Example: v=DMARC1; p=quarantine; rua=mailto:[email protected]; ruf=mailto:[email protected]; pct=100;

5. Click on Save to save changes. Cloudflare may take some time to process these changes.

Editing and Deleting Cloudflare DMARC Records

To edit and delete DMARC record entries for Cloudflare or any DNS records on Cloudflare: 

1. Login to Cloudflare 

2. Select your account and domain 

3. Select DNS > Records 

4. Click on Edit to edit the record of your choice and then you can either continue to edit or click Delete to delete the record entry.

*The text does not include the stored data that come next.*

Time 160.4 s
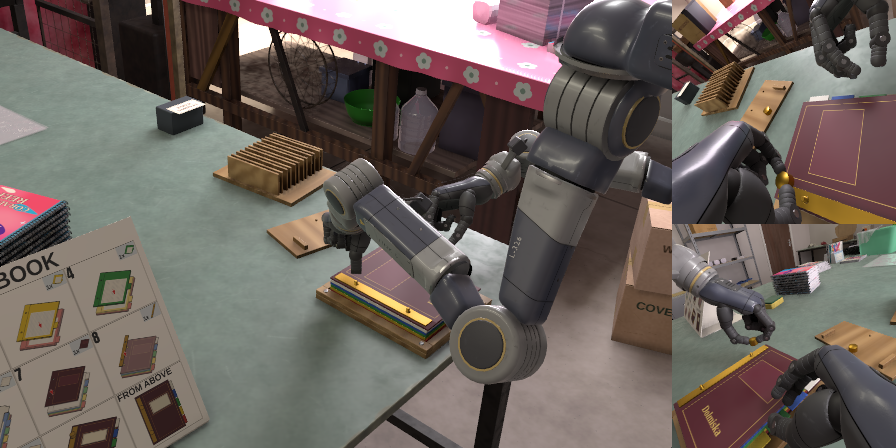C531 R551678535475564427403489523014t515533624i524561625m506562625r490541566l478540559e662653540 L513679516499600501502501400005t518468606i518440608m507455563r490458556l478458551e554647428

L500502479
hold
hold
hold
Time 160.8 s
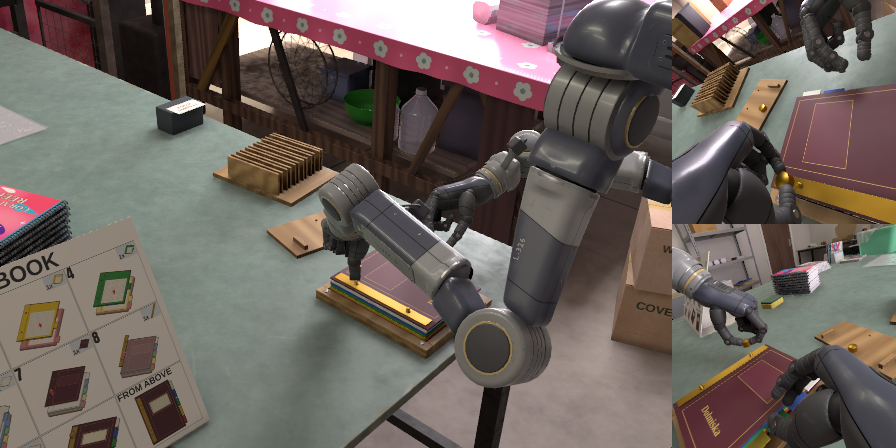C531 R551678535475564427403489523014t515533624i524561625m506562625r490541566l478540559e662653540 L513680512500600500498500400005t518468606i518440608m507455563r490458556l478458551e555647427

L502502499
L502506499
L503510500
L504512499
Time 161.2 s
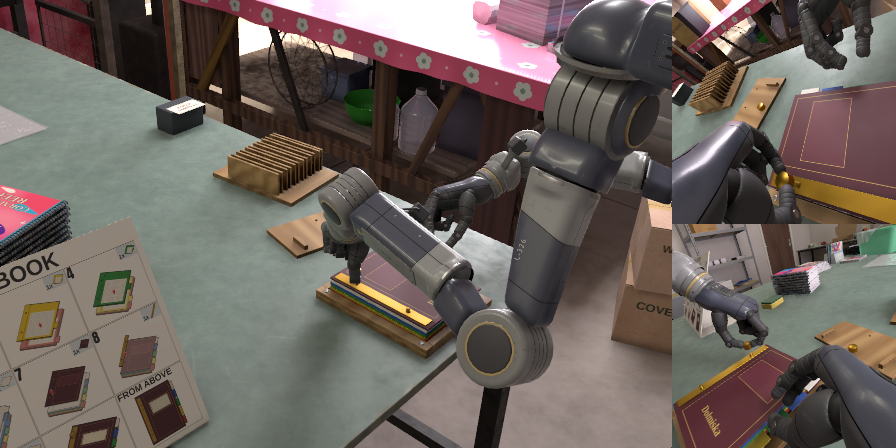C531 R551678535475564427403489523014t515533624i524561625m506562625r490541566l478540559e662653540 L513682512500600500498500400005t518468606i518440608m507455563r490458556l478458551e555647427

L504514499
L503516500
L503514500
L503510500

Confirm your deletion by clicking on Delete again

5.Click on Save to save your changes 

How to Add SPF Records to Cloudflare

To add an SPF record to your Cloudflare DNS, follow the steps below: 

1. Log in to Cloudflare

Cloudflare DMARC

2. Select your account and domain.

3. Navigate to DNS > Add Record.

4. Keep this page open and sign up with PowerDMARC for free to access our SPF record generator tool. Use this tool to create an SPF record and copy the record syntax.

Cloudflare DMARC

Make sure you are authorizing all your legitimate email sending sources in your SPF record. You can also authorize your third-party email vendors (eg. SendGrid, Google, etc) using the “include” mechanism.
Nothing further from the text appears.